Chaos w nowozelandzkim parlamencie. Podarła ustawę i zatańczyła
Członkowie parlamentu Nowej Zelandii zrobili to na rzecz wsparcia rdzennych grup tego wyspiarskiego kraju, ponieważ kontrowersyjna ustawa, mogąca zagrozić systemom wsparcia Maorysów, postępuje w procesie legislacyjnym. Zaczęło się od podarcia dokumentu przez jedną z posłanek.

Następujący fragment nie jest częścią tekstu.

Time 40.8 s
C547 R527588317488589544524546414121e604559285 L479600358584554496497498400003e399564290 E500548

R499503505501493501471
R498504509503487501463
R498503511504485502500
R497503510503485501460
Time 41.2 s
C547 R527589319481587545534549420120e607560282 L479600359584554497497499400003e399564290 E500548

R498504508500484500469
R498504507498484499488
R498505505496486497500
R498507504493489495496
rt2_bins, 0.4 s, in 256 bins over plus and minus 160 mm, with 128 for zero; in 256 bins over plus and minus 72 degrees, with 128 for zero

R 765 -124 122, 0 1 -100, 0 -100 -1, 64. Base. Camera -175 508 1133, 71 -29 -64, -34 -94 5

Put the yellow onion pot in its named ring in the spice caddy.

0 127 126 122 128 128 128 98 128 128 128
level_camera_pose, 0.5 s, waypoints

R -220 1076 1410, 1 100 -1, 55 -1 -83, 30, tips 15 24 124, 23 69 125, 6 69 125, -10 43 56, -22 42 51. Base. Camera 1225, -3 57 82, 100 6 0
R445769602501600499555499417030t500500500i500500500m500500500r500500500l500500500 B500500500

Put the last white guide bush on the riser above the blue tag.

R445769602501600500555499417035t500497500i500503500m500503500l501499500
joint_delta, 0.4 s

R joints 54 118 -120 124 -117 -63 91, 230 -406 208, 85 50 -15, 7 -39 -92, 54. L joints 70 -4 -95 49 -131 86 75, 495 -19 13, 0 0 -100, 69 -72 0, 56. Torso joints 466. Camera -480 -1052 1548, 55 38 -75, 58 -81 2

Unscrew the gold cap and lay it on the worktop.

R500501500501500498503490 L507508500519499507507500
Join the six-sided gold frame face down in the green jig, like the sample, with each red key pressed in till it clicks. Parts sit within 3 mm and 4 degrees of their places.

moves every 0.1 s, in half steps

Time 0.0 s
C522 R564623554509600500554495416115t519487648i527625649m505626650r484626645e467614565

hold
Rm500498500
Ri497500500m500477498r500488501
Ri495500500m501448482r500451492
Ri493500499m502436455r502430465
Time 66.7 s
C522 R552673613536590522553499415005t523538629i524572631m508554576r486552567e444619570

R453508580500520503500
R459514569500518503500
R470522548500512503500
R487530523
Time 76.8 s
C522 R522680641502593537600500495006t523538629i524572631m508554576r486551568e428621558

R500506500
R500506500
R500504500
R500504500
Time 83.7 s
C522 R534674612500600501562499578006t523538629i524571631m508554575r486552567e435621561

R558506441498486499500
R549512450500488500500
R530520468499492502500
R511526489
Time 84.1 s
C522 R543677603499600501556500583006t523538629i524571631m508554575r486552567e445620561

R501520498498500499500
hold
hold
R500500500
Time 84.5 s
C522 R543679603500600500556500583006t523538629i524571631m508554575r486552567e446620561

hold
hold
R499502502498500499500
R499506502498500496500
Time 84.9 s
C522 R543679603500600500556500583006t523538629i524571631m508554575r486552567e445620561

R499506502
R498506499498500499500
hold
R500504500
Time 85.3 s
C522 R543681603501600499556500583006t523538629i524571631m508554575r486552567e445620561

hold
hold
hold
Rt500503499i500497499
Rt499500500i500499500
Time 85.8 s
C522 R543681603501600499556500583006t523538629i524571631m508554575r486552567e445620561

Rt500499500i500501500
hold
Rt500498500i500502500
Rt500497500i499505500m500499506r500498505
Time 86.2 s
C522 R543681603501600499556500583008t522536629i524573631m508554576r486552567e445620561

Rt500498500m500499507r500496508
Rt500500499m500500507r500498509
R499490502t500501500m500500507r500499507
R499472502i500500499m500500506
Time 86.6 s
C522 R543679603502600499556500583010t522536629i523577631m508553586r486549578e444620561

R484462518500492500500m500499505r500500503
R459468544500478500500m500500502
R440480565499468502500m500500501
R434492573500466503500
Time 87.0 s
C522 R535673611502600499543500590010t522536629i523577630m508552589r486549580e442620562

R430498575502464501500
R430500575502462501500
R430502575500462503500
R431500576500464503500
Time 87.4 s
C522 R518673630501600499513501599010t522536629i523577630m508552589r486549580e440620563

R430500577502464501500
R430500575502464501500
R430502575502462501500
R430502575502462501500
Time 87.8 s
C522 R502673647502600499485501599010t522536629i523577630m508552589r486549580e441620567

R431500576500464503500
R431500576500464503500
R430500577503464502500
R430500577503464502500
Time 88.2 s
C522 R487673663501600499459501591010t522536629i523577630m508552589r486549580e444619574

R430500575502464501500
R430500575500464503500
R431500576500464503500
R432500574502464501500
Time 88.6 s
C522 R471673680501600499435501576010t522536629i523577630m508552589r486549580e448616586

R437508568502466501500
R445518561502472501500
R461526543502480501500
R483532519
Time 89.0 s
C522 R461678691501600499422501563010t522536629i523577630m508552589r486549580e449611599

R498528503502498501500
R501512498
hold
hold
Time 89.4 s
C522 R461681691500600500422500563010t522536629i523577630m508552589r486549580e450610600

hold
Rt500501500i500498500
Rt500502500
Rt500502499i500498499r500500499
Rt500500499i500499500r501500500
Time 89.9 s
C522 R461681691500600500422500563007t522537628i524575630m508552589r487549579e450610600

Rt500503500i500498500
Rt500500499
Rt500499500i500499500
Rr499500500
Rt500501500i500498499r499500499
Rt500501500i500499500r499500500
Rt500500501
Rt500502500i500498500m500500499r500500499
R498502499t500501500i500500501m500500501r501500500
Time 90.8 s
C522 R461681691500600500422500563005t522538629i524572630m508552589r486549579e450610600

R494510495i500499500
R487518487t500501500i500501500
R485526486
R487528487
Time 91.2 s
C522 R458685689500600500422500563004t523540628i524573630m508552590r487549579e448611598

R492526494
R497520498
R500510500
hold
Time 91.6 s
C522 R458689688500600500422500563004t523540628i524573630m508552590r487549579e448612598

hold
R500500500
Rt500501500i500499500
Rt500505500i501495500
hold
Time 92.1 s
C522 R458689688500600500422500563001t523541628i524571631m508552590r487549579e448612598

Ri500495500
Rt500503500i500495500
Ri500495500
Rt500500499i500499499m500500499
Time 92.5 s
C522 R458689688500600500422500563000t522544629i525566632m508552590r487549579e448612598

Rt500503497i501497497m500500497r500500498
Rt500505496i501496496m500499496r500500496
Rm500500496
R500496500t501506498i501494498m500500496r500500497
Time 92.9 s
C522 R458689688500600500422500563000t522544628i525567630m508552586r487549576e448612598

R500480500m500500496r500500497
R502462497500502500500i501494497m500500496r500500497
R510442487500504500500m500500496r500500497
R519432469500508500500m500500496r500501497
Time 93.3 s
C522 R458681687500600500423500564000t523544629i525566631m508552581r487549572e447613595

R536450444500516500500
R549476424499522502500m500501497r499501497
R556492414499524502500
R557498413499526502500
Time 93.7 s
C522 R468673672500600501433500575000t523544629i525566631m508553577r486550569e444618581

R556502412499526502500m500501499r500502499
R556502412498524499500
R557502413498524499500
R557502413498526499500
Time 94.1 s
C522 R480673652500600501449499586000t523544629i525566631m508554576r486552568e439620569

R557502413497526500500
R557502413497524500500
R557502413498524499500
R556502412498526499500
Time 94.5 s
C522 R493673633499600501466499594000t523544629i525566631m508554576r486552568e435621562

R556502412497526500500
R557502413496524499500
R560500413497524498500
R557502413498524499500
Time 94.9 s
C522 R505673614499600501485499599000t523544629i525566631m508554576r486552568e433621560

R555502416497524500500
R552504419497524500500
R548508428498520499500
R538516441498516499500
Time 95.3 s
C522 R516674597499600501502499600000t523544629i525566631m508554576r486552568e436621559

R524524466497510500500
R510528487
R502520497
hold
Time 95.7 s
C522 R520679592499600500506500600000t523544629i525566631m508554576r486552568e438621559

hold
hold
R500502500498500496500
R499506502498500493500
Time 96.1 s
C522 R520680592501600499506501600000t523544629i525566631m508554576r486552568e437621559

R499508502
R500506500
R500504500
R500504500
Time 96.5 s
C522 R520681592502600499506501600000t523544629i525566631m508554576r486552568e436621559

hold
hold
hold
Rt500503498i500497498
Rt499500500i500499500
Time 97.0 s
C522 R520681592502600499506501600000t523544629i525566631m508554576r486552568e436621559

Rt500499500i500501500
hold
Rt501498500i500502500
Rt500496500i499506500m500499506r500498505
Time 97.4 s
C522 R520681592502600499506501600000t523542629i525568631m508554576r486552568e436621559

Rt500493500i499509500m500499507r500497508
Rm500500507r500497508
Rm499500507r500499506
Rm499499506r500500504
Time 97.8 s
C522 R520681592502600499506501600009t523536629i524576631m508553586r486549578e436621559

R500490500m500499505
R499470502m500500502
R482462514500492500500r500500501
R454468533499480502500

W opublikowanym viralowo nagraniu z sesji parlamentarnej widać, jak członkini Te Pāti Māori, Hana-Rawhiti Kareariki Maipi-Clarke – najmłodsza członkini parlamentu Nowej Zelandii – wstaje podczas rozpoczęcia pierwszego głosowania i zaczyna energicznie wykonywać hakę. Wkrótce dołącza do niej grupa członków partii oraz inni posłowie, tworząc wyzwanie skierowane do rządu. Haka, tradycyjny taniec rdzennych mieszkańców Nowej Zelandii, symbolizuje siłę, wytrwałość i jedność kulturową, a często interpretowana jest jako wyraz wyzwania i sprzeciwu.
Protest dotyczy ustawy, która miałaby na nowo zinterpretować zasady traktatu z Waitangi, umowy z 1840 roku między brytyjskim rządem kolonialnym a rdzennymi wodzami Maorysów, regulującej relacje władzy. Nowe przepisy miałyby zawęzić dotychczasowe rozumienie traktatu, którego obecne zasady umożliwiają ochronę praw Maorysów i są fundamentem działań takich jak powołanie maoryskiego urzędu zdrowia oraz inicjatyw na rzecz ochrony języka maoryskiego.
Co istotne, przy tworzeniu tej ustawy nie zasięgnięto opinii żadnego przedstawiciela społeczności Maorysów, co wzbudza obawy o jej długotrwały wpływ na około 20 procent populacji Nowej Zelandii, identyfikującej się jako Maorysi.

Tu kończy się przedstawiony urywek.